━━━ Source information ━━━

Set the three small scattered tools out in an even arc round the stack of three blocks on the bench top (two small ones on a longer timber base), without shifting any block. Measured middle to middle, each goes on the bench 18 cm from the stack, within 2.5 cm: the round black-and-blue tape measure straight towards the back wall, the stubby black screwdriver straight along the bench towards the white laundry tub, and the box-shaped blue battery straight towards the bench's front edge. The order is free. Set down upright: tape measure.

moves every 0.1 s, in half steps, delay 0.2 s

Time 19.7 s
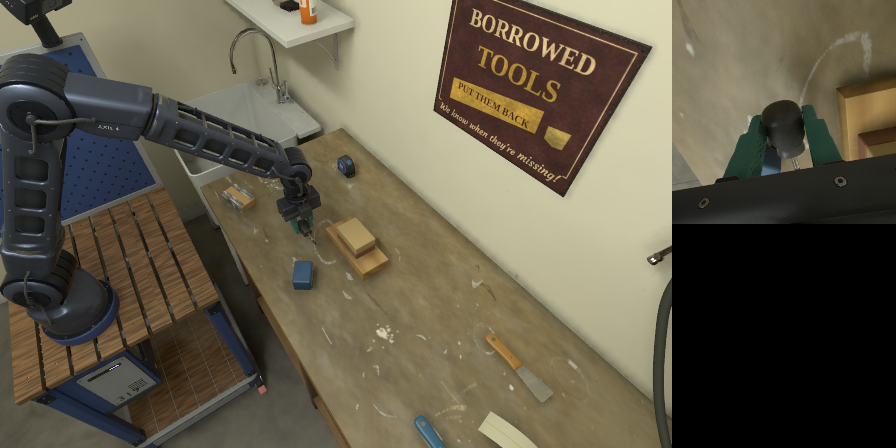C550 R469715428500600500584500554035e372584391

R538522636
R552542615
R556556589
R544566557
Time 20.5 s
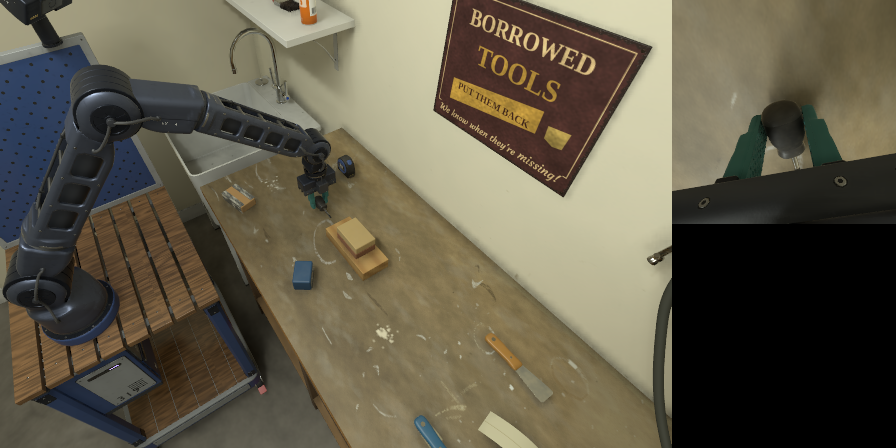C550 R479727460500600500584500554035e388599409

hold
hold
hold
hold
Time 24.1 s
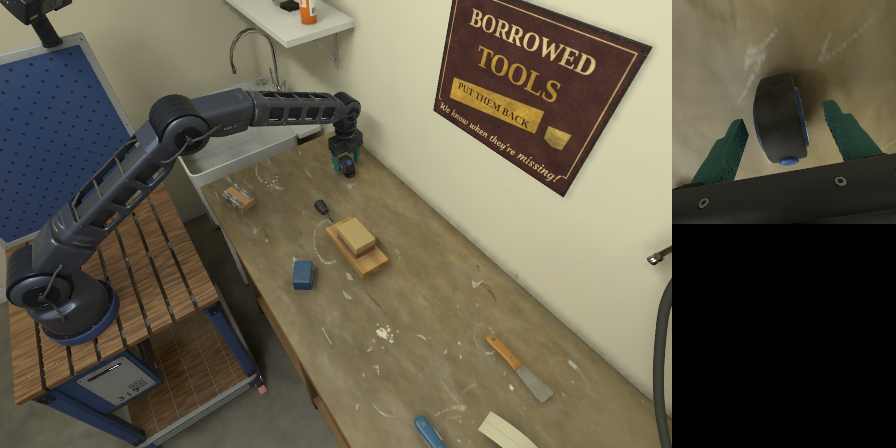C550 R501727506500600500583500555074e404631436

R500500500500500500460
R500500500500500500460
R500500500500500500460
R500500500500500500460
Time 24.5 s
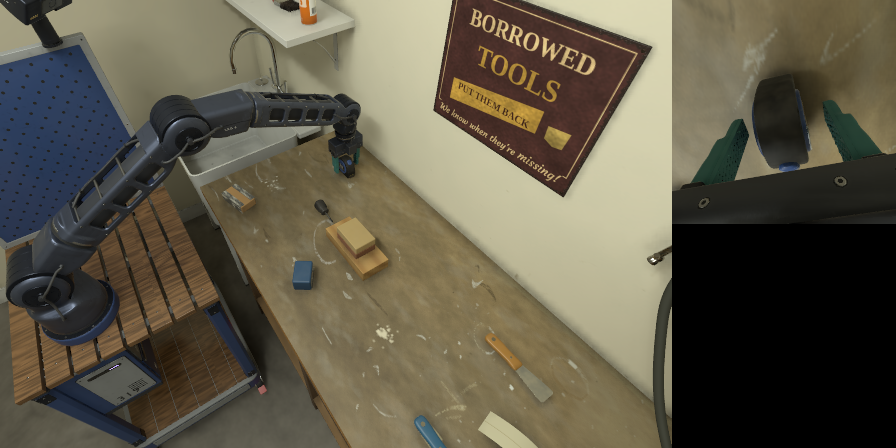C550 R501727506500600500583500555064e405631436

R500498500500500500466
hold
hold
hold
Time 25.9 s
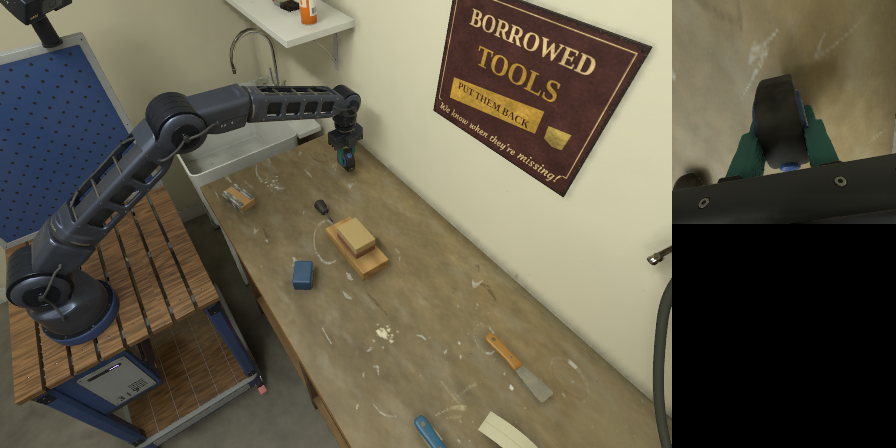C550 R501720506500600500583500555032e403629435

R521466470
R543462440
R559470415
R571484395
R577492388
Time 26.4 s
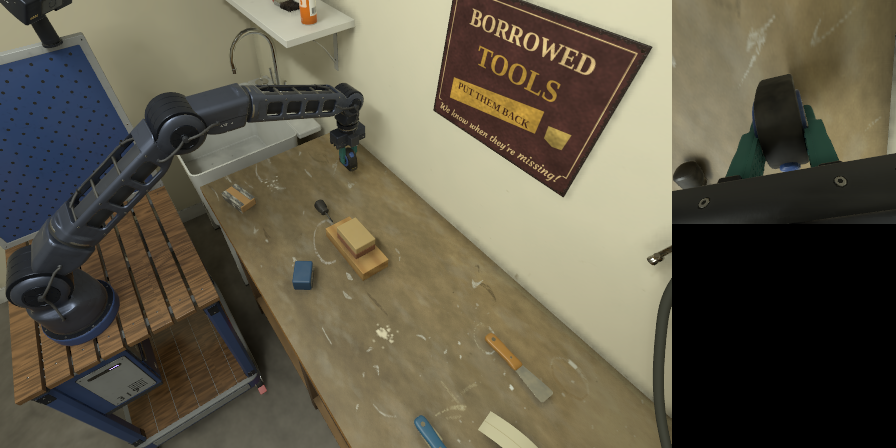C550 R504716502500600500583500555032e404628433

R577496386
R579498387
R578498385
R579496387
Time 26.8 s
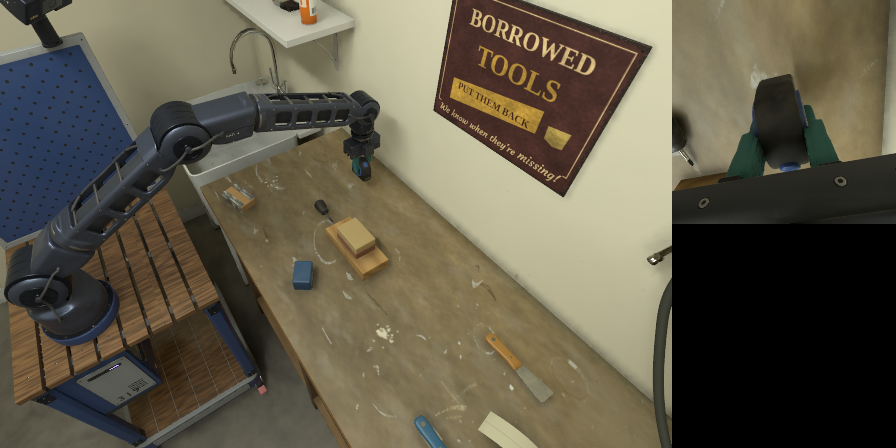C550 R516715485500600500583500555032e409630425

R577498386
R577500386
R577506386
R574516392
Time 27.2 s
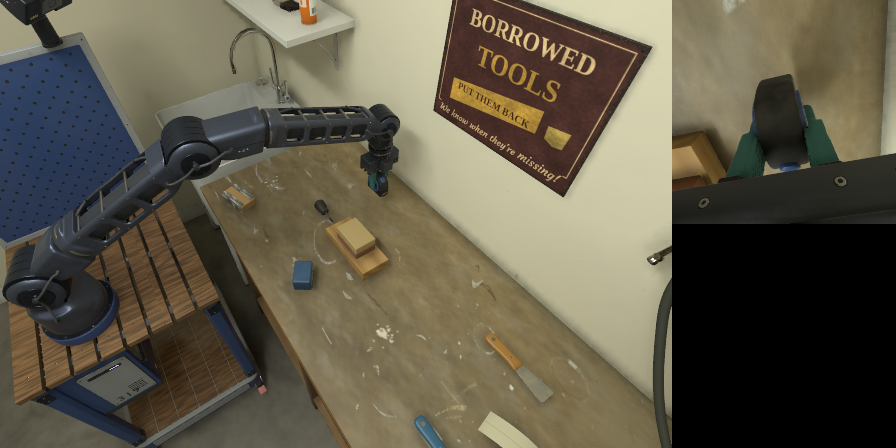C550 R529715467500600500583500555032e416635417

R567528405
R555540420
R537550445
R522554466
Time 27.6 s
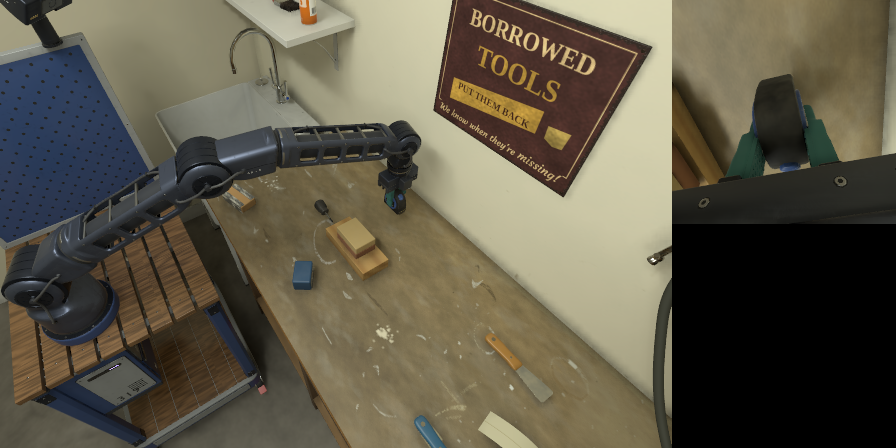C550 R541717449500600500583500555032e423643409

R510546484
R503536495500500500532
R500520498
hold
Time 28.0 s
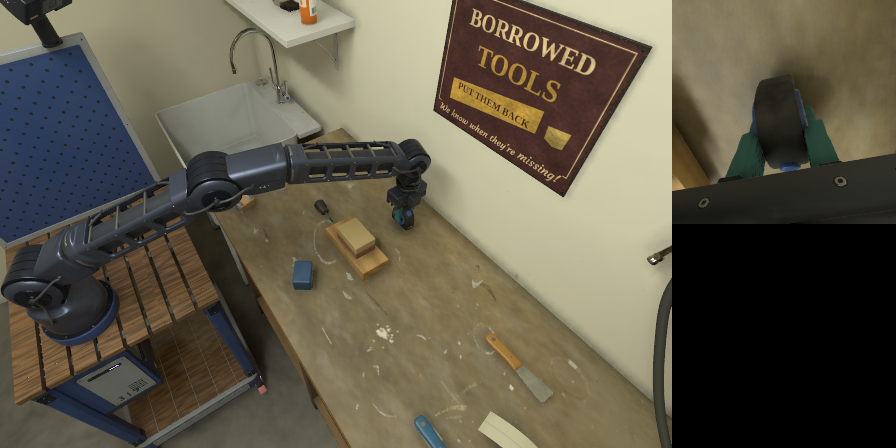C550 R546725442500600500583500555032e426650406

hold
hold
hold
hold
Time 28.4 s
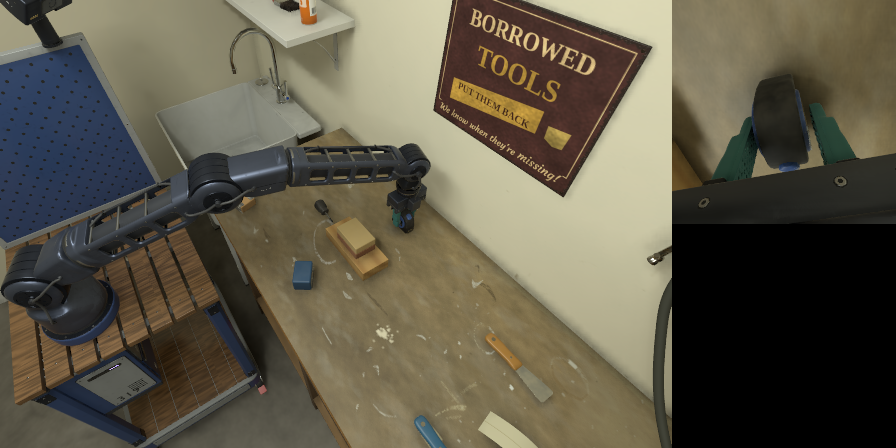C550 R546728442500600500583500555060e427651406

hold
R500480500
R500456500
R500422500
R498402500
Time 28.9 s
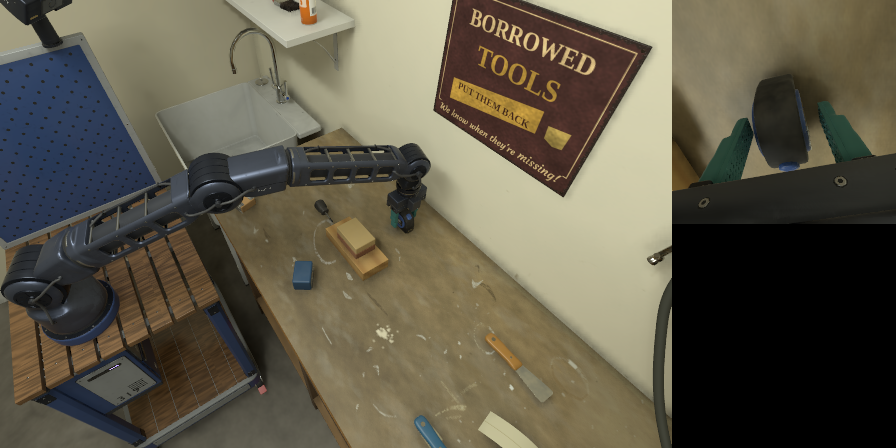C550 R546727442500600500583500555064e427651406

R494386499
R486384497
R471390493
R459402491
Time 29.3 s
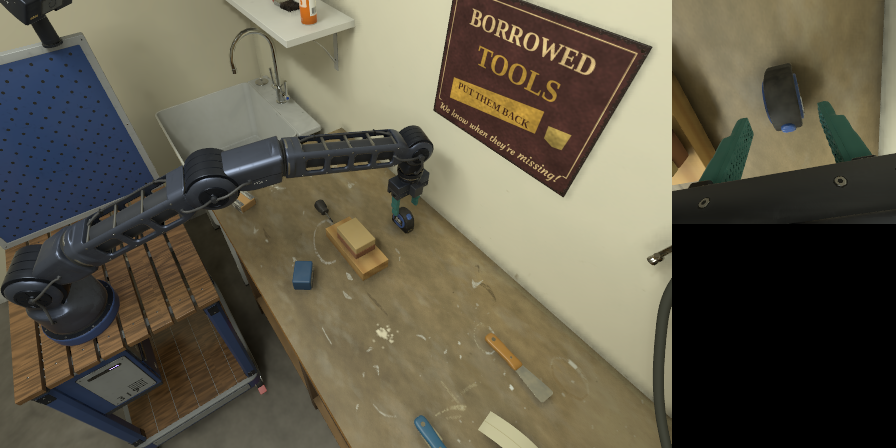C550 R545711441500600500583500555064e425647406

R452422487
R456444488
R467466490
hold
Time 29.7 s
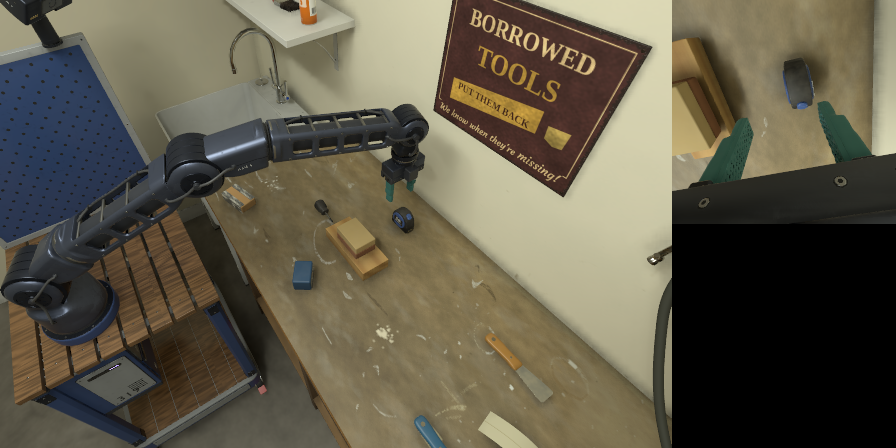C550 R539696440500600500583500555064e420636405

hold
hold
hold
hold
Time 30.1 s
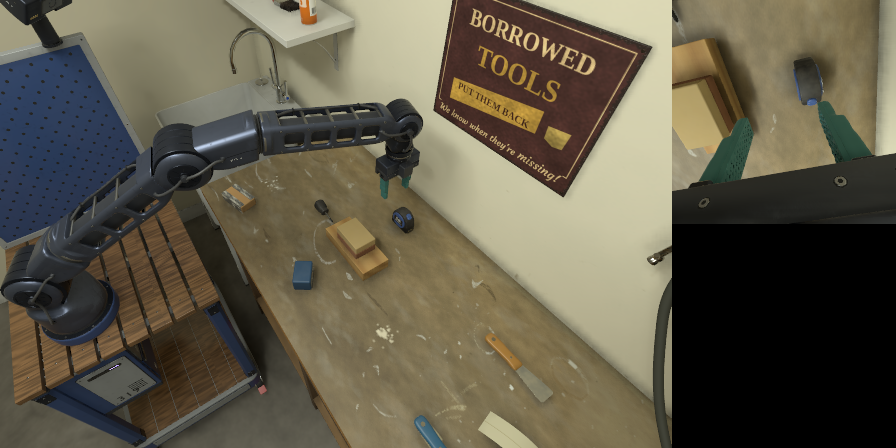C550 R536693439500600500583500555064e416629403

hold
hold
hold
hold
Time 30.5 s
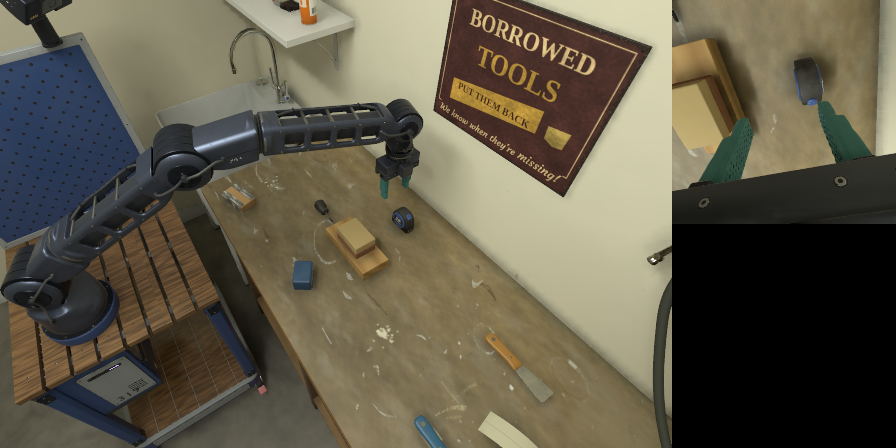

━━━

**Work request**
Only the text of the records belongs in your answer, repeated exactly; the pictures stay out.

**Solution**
Set the three small scattered tools out in an even arc round the stack of three blocks on the bench top (two small ones on a longer timber base), without shifting any block. Measured middle to middle, each goes on the bench 18 cm from the stack, within 2.5 cm: the round black-and-blue tape measure straight towards the back wall, the stubby black screwdriver straight along the bench towards the white laundry tub, and the box-shaped blue battery straight towards the bench's front edge. The order is free. Set down upright: tape measure.

moves every 0.1 s, in half steps, delay 0.2 s

Time 19.7 s
C550 R469715428500600500584500554035e372584391

R538522636
R552542615
R556556589
R544566557
Time 20.5 s
C550 R479727460500600500584500554035e388599409

hold
hold
hold
hold
Time 24.1 s
C550 R501727506500600500583500555074e404631436

R500500500500500500460
R500500500500500500460
R500500500500500500460
R500500500500500500460
Time 24.5 s
C550 R501727506500600500583500555064e405631436

R500498500500500500466
hold
hold
hold
Time 25.9 s
C550 R501720506500600500583500555032e403629435

R521466470
R543462440
R559470415
R571484395
R577492388
Time 26.4 s
C550 R504716502500600500583500555032e404628433

R577496386
R579498387
R578498385
R579496387
Time 26.8 s
C550 R516715485500600500583500555032e409630425

R577498386
R577500386
R577506386
R574516392
Time 27.2 s
C550 R529715467500600500583500555032e416635417

R567528405
R555540420
R537550445
R522554466
Time 27.6 s
C550 R541717449500600500583500555032e423643409

R510546484
R503536495500500500532
R500520498
hold
Time 28.0 s
C550 R546725442500600500583500555032e426650406

hold
hold
hold
hold
Time 28.4 s
C550 R546728442500600500583500555060e427651406

hold
R500480500
R500456500
R500422500
R498402500
Time 28.9 s
C550 R546727442500600500583500555064e427651406

R494386499
R486384497
R471390493
R459402491
Time 29.3 s
C550 R545711441500600500583500555064e425647406

R452422487
R456444488
R467466490
hold
Time 29.7 s
C550 R539696440500600500583500555064e420636405

hold
hold
hold
hold
Time 30.1 s
C550 R536693439500600500583500555064e416629403

hold
hold
hold
hold
Time 30.5 s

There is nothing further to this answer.